SEQUENCE READ ARCHIVE
The Next Generation Hands-on course will include units covering the EBI's Sequence Read Archive (SRA) service. One day will be spent specifically on the SRA and the SRA will be used as the source for data to be processed in the other hands-on sessions. Students can expect to become familiar with submission and retrieval formats for both metadata and data, submission pipelines and data retrieval using browser and webservices methods.

VELVET / CURTAIN
Velvet and Curtain are two complimentary tools that can be used for the assembly of genomes from next-generation sequence data.
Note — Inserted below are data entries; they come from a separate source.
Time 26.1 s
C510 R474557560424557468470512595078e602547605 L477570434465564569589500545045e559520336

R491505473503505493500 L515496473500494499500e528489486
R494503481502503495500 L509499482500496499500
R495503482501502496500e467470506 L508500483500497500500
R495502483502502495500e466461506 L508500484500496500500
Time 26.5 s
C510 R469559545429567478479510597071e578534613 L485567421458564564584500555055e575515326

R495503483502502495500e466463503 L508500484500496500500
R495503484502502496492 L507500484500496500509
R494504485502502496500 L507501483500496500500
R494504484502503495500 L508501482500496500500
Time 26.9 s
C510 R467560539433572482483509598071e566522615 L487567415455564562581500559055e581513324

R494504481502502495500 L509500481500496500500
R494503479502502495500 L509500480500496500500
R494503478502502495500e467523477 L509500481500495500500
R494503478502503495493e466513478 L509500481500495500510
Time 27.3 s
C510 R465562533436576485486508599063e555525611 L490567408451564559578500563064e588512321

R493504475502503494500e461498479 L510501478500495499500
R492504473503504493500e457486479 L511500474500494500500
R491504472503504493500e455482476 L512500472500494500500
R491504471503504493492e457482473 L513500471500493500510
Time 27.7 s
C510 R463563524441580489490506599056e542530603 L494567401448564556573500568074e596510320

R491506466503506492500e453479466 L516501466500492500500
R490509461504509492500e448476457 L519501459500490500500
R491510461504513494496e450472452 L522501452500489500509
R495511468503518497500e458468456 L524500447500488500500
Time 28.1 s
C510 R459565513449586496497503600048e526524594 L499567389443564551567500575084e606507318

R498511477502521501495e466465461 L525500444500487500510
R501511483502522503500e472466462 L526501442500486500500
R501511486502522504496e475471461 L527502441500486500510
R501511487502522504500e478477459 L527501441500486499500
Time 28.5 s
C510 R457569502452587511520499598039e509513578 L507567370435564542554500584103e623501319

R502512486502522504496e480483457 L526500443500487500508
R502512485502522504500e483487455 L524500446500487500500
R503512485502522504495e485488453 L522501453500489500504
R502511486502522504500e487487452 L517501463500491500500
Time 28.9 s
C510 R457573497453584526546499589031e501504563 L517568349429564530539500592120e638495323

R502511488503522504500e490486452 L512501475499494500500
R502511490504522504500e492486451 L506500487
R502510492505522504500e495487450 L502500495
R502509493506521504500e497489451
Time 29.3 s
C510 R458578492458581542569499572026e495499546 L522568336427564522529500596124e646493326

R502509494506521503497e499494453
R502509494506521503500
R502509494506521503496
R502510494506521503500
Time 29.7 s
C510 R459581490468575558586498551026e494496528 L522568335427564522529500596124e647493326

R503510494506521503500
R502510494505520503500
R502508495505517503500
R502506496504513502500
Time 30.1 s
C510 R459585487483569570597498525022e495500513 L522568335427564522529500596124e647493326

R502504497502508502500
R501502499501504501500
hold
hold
The session will consist of an introduction to both programs, followed by a hands-on exercise using short and long read data.

CORTEX
Cortex is a de Bruijn-based assembly and variant-calling framework capable of handling multiple deep sequenced large eukayote genomes simultaneously. Cortex supports short and long reads, even with next-generation error-rates. It is a coherent unified framework for assembling and genotyping variants across the size spectrum from SNPs to large variants, which can be used either with or without the assistance of a reference assembly. By implementing simultaneous analysis of multiple individuals Cortex can access both shared variation, and differences. Crucially, it provides a framework for directly understanding polymorphism in a diploid genome independently of a reference, more interestingly offers an alternative algorithm to the traditional alignment-based approaches for large insertion events by providing both a tool for detection and assembly for the novel sequences.

ChIP-SEQ DATA ANALYSIS
The goal of this hands-on session is to perform some basic tasks in the analysis of ChIP-seq data. We will find immuno-enriched areas using MACS and PeakAnalyzer utilities. We will visualize the data in a genome browser and perform annotation and motif analysis on the predicted binding regions.